1. For example let us throw a dice,an unbiased dice that is all faces have equal chances of turning up -
1,2,3,4,5,6 on six faces. What is the probability that the number up will be an even number?
sample space=1,2,3,4,5,6=> n(s)=6
even number or event space= 2,4,6=> n(e)=3
n()=number of elements
therefore required probability= n(e)/n(s)=3/6=1/2.
2. Now unbiased 2 dies are thrown simultaneously.
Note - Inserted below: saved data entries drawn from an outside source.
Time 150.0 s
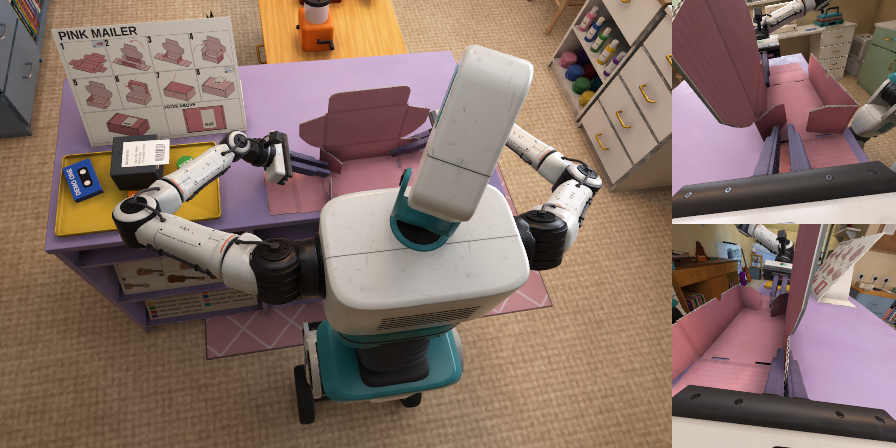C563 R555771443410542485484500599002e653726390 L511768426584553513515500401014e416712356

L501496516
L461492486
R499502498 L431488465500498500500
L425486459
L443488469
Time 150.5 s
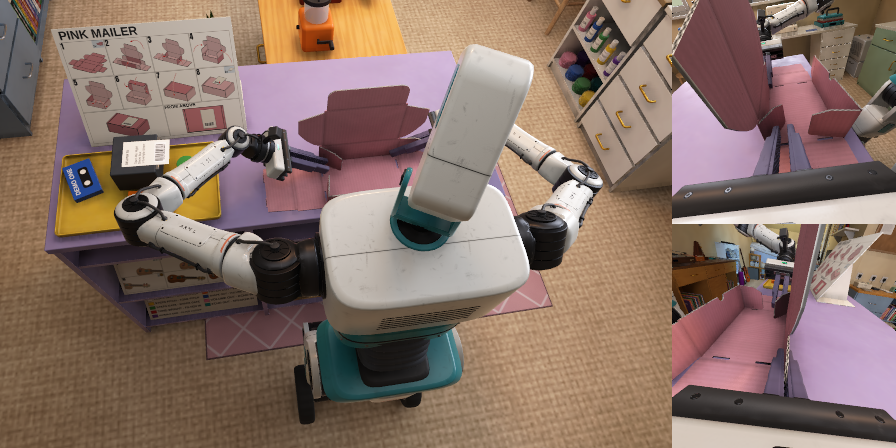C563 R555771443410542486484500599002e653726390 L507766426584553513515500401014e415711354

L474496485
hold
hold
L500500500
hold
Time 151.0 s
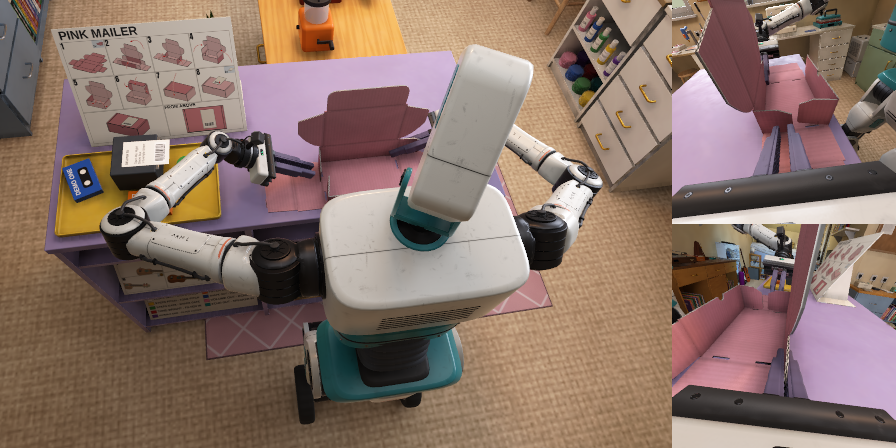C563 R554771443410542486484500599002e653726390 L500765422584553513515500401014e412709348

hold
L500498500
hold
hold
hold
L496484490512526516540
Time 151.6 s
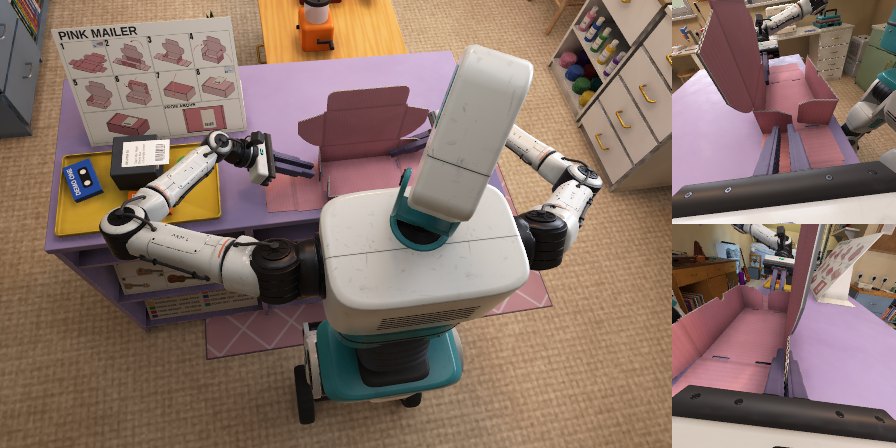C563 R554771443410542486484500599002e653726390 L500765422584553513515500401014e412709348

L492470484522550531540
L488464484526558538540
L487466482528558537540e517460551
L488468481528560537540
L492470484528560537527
What is the probability that sum of their faces is 8?
we know that the minimum value on each die is 1 and maximum value is 6.
we also know that we can get a sum of 8 with integers from 1 to 6 as=3+5/4+4
so the number of ways in which the required sum of 8 can face up is=
Dice1 Dice2
4 4
5 3
3 5
so the required number of cases for or event= 4/4,3/5,5/3= 3 cases.
total number of cases (from method of counting)=6*6=36
2nd method- what is the probability that 4 will turn up in die 1? It is 1/6 as n(e)=1 & n(s)=6. Similarly for
every other number on an unbiased die.
A sum of 8 will be obtained when we get –{(4 on d1) &( 4 on d2)} OR{ (3 on d1) &( 5 on d2)} OR {(5 on d1)
& (3 on d2)} as listed above.
Therefore the required probability is obtained when we replace & by X (multiplication) and OR by +
(addition). And we write the probability for every individual event in the bracket terms.
so P(e)= { 1/6*1/6}+{1/6*1/6}+{1/6*1/6)=1/12.
3. Consider again an unbiased die .
n(even)=3 since cases{2,4,6)
n(odd)=3 since cases (1,3,5)
As set of cases of odd number and set of cases of even number has no element common even if their number
of elements is same –these two sets are said to be mutually exclusive.
Hence we say that the two events of getting odd numbers and even numbers when an unbiased dice is
thrown is mutually exclusive to each other.
4. N(AUB)=N(A)+N(B)-N(A˄B) from SET theory : S = sample space ,in this case represents all possible
outcomes- the whole box.
here if we are asked to find the probability that either A or B occurs ( it means atleast one of A or B) , we will
take help of the above concept of vein diagram as given above.
P(e)= n(A∪B)/n(s)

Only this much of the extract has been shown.